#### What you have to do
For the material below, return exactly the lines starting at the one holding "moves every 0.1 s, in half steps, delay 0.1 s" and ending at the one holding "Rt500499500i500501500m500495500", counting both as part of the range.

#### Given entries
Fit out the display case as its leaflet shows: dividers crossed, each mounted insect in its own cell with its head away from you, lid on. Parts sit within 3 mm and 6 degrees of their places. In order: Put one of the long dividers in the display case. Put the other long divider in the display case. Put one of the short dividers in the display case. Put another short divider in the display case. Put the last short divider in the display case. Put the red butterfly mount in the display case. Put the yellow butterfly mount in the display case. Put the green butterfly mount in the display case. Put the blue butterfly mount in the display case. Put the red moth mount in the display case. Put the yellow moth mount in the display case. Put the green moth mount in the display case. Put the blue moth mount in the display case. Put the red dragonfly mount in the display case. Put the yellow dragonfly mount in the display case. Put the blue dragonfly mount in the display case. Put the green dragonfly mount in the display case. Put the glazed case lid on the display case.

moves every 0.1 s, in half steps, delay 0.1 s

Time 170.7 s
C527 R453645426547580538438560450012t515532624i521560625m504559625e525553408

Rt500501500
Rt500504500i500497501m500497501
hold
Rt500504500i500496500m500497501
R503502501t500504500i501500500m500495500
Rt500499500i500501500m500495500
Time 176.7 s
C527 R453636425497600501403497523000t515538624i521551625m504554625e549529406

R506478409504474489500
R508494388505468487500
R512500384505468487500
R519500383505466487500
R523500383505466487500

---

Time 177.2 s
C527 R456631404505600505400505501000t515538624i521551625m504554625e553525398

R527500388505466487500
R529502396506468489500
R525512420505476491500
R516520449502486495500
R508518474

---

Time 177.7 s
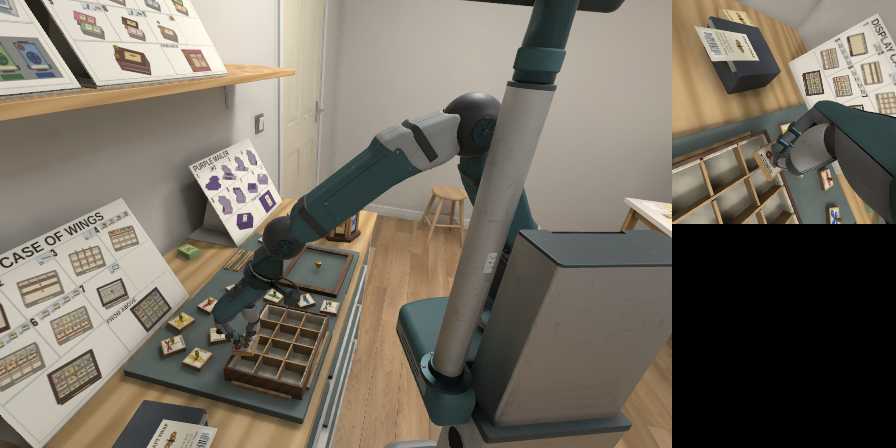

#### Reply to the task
moves every 0.1 s, in half steps, delay 0.1 s

Time 170.7 s
C527 R453645426547580538438560450012t515532624i521560625m504559625e525553408

Rt500501500
Rt500504500i500497501m500497501
hold
Rt500504500i500496500m500497501
R503502501t500504500i501500500m500495500
Rt500499500i500501500m500495500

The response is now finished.